Caplinger se pencha vers Bogie et lui parla sur le ton du secret.

« Ça fait huit ans que je n’ai pas dormi. »

La réaction initiale de Bogannon ne se fit pas voir. Les deux battants de l’entrée s’ouvrirent et le shérif adjoint Lee Winters entra d’un pas pesant, le visage en sueur, et couvert d’alcali.

« Un remontant, Doc. »

Doc lui servit un whisky. Winters l’avala d’un trait puis balaya la pièce d’un regard curieux, tandis que Doc plaçait un saladier sur le bar, tout en déposant un torchon propre à côté.

« Tiens, Winters, c’est du vinaigre. Je vois que tu reviens d’Alkali Flat. J’ai aussi l’impression que tu as vu un fantôme. »

Winters avait le visage qui le démangeait. Il se le tapota avec le torchon imbibé de vinaigre.

« Doc, des fois, ces fantômes me flanquent une peur bleue, et d’autres fois, ils me mettent en rogne. Cette fois-ci, c’est les deux à la fois.

— Winters, tu sais bien que les fantômes, ça n’existe pas. On ne voit que ce qu’on s’attend à voir. Moi, je dirais que si tu t’en persuadais, tu pourrais voir un éléphant à Alkali Flat. Ou même deux. Tu les verrais, mais bien sûr, ils ne seraient pas là, ce ne seraient que des projections de l’esprit.

— C’est fou, ce que ça me console, Bogie, fit Winters en levant un sourcil. Si tu m’avais vu m’agripper à Cannon Ball comme un singe accroché à un trapèze par la queue, j’imagine que tu m’aurais dit que ça aussi, c’était dingue. »

Winters eut soudain une impression étrange. Il se retourna prestement et vit un homme de grande taille, vêtu de gris, qui lui souriait.

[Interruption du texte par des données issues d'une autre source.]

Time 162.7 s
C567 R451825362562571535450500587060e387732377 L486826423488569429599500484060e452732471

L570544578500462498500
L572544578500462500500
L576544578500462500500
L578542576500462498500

« Eh bien, étranger, toi, au moins, tu m’as l’air de trouver ça drôle. Allez, pour la peine, je t’offre à boire.

— Je vous saurais gré d’une telle courtoisie, shérif Winters, répondit-il, radieux. Je suis Swan Caplinger, et vous me voyez enchanté de faire votre connaissance. »

Winters le jaugea de la tête aux pieds. Il ne se rappelait avoir vu ce grand dadais sur aucun avis de recherche. Doc avait versé deux verres. Winters en passa un à Caplinger.

« À ta santé, Cappy. »

Caplinger fit naître aux commissures de ses lèvres un sourire bienveillant.

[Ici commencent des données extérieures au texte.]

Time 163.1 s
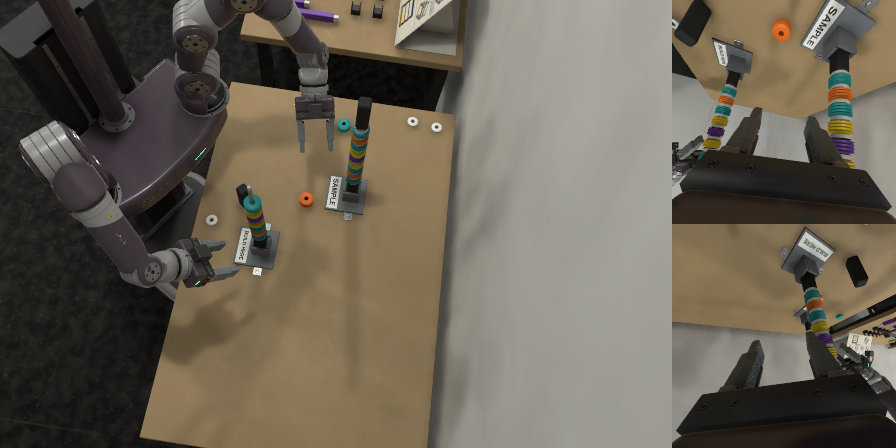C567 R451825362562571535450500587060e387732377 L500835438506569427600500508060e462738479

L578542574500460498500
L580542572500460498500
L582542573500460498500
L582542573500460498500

« Vous êtes un parfait gentleman, shérif Winters. Pour ma part, j’ai un intérêt assez particulier. Je dis toujours que tout homme a un domaine de prédilection, et, si vous me permettez cette question, j’aimerais savoir dans quel domaine vous êtes vous-même supérieur aux autres. »

Winters jeta un regard suspicieux vers Bogannon.

« C’est censé être une blague ? »

Doc secoua la tête.

« Caplinger a une particularité qui devrait t’intéresser. »

Sous l’effet d’un mélange de désapprobation et de colère, Winters dévisagea l’homme qui l’interrogeait.

« Eh bien, Monsieur, il y a bien quelque chose en quoi j’étais supérieur à tous, autrefois. À Trinity Valley, mon père, qui avait émigré du Tennessee, possédait une ferme. Tout en y élevant ses gamins, il y faisait pousser du maïs, et chaque automne, il en tirait de quoi nourrir son bétail. Dans ma jeunesse, je me débrouillais bien pour nourrir les bêtes. J’étais le meilleur du Texas, et par voie de conséquence le meilleur du monde. »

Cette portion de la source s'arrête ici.